I thought ETAG is something which we can verify like,

- when the server is sending response it sends ETAG.
- squid then decides to cache it with ETAG
- now if somebody tries to fetch the same URL given they are on same squid
network, squid will send previously saved copy of the ETag along with the
request in a "If-None-Match" field.
- On this subsequent request, the server may now compare the client's ETag
with the ETag for the current version of the resource. If the ETag values
match, meaning that the resource has not changed, then the server may send
back a very short response with a HTTP 304 Not Modified status. The 304
status tells the client that its cached version is still good and that it
should use that.

Now comparing this to our GitHub example.
- when we request https://codeload.github.com/hardikdangar/test/zip/master
it has
 ETag: "9ea9838812d6f7bc53763eb1577da04e2fa473d5"
- even if you request it after a day ETAG remains the same as long as
repository is not changed.
- So when i request that file again squid would not send request with ETAG
to server ?

( just to clarify, github does not change ETAG unless you change files in
repo).
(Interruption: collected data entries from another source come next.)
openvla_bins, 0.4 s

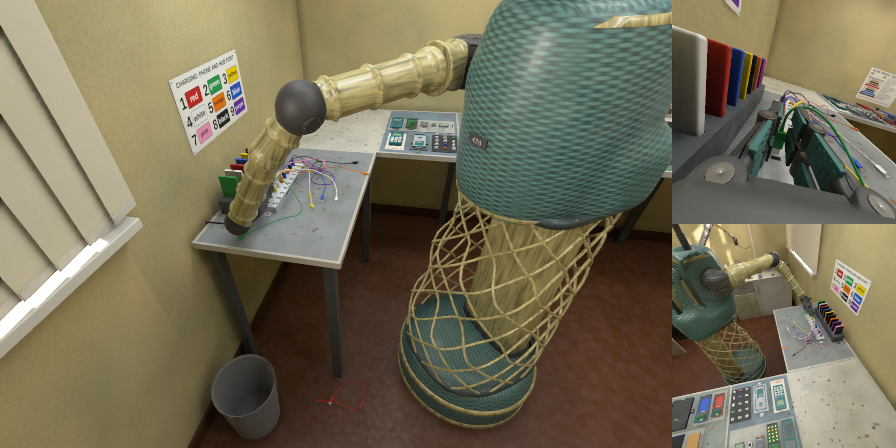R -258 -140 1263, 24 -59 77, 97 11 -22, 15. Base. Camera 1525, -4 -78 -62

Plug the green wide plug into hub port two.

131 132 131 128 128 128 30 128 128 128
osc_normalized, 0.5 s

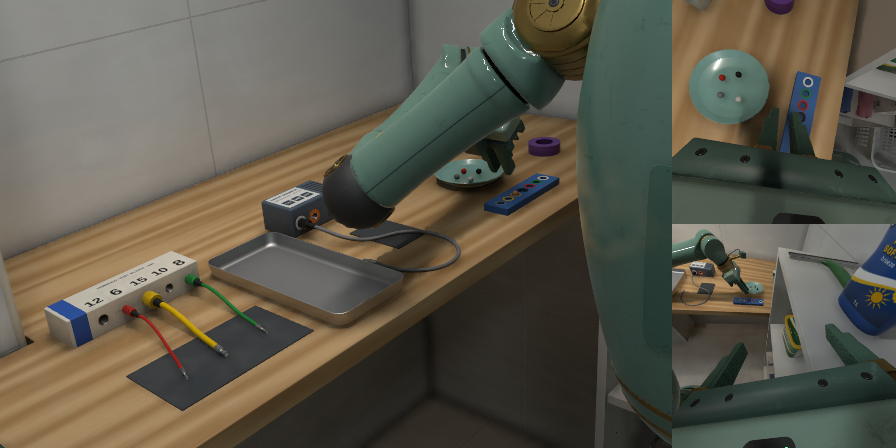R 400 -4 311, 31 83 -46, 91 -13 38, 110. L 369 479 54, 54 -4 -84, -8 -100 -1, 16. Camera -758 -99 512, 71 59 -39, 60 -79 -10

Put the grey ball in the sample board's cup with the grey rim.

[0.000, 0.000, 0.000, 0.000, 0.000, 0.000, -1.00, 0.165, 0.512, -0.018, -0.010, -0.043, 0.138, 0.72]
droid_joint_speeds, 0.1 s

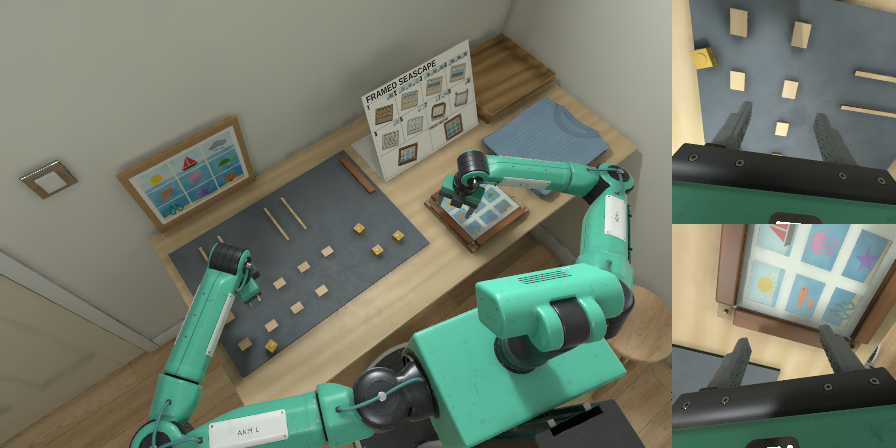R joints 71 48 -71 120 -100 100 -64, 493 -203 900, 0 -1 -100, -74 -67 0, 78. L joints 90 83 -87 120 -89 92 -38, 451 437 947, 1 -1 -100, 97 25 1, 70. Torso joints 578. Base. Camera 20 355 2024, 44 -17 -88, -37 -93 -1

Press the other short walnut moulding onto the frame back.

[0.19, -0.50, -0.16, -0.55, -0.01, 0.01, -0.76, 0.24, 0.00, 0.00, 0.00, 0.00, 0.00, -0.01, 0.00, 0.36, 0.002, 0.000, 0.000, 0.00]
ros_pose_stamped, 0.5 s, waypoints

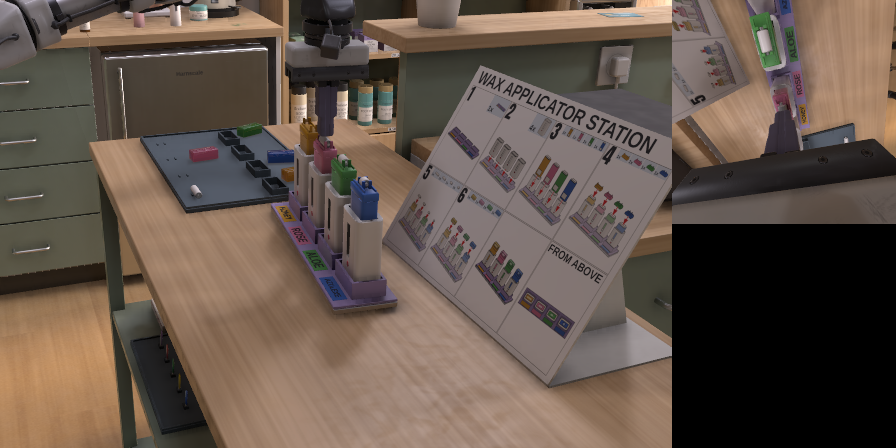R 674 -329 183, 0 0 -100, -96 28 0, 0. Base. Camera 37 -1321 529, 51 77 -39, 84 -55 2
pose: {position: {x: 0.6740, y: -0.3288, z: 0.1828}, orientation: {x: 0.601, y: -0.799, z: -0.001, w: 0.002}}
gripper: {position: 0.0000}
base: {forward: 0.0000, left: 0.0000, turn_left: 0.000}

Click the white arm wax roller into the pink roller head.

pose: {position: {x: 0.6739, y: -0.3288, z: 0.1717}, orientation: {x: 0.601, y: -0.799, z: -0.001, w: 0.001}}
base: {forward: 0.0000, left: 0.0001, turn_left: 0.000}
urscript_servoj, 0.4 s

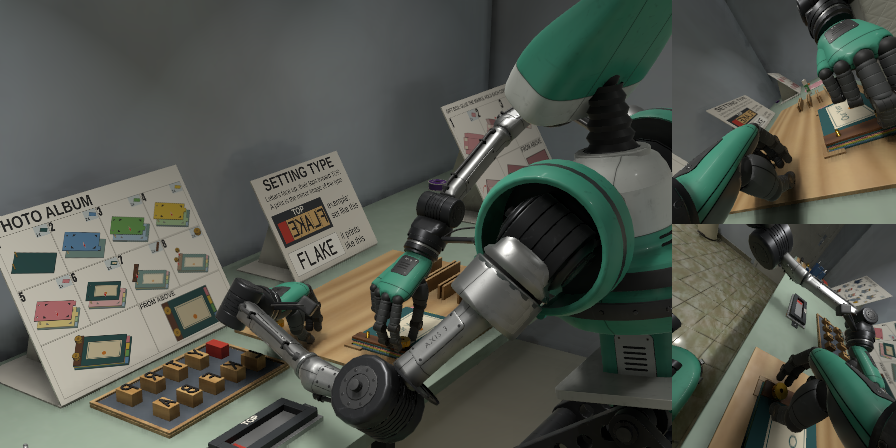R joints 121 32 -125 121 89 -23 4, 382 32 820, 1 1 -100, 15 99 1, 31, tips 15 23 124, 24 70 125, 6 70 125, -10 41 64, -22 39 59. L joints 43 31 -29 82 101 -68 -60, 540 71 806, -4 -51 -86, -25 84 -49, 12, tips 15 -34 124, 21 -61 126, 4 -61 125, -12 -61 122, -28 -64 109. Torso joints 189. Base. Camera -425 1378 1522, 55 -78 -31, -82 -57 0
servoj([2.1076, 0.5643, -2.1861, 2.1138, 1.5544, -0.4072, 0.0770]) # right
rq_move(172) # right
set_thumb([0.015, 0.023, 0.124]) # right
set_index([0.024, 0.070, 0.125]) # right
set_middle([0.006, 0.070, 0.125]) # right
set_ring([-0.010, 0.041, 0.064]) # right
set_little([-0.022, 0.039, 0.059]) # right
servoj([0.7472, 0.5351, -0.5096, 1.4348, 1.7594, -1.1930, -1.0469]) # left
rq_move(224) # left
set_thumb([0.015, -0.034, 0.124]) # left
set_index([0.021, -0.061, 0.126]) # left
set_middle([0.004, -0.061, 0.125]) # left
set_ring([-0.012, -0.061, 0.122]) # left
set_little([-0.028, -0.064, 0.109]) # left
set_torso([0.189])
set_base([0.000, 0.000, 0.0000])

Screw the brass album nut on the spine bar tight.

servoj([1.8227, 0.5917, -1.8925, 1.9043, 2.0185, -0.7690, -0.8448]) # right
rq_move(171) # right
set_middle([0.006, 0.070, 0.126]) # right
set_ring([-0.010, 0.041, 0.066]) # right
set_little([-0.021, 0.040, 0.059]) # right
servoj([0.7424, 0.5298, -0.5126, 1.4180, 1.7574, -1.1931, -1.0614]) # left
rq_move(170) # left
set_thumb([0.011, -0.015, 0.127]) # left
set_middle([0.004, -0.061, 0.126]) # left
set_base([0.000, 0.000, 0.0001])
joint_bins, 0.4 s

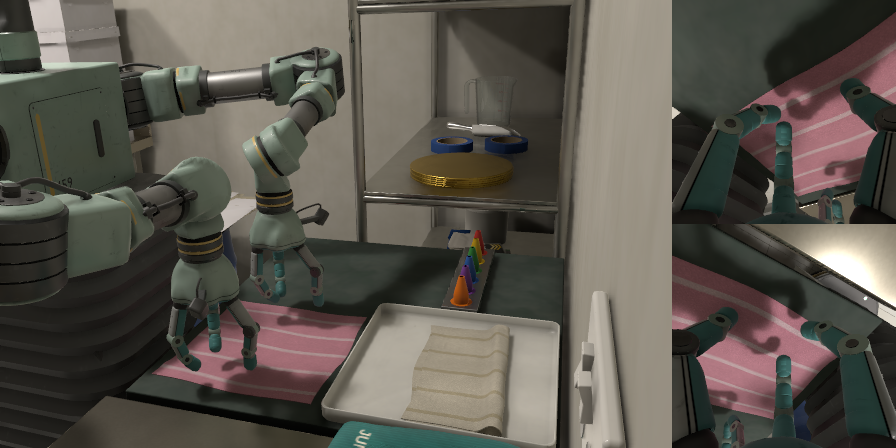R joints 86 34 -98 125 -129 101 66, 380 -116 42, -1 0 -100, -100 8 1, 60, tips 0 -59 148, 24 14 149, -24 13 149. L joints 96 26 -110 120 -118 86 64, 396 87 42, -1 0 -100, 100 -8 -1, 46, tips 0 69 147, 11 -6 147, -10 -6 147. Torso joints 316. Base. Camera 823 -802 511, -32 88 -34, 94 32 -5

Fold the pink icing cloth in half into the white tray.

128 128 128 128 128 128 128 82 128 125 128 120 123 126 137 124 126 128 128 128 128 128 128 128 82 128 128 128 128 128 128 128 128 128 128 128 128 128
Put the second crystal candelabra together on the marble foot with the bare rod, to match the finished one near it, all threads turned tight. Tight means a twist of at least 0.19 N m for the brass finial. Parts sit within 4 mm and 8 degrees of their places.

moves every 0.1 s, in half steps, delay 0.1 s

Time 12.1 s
My concern is if ETAG is not changed then we want to use the cache
but if its change then we want to download copy of new version.

now based on your answer you have said it will not request the file again
until min time defined in referesh_pattern. what if i set the request min
time to be like 1 minute in referesh_pattern ? will it cause squid to check
ETAG with server and it will serve cached file as ETAG is not changed. or
will it just drop the cached file after a minute and download new file ?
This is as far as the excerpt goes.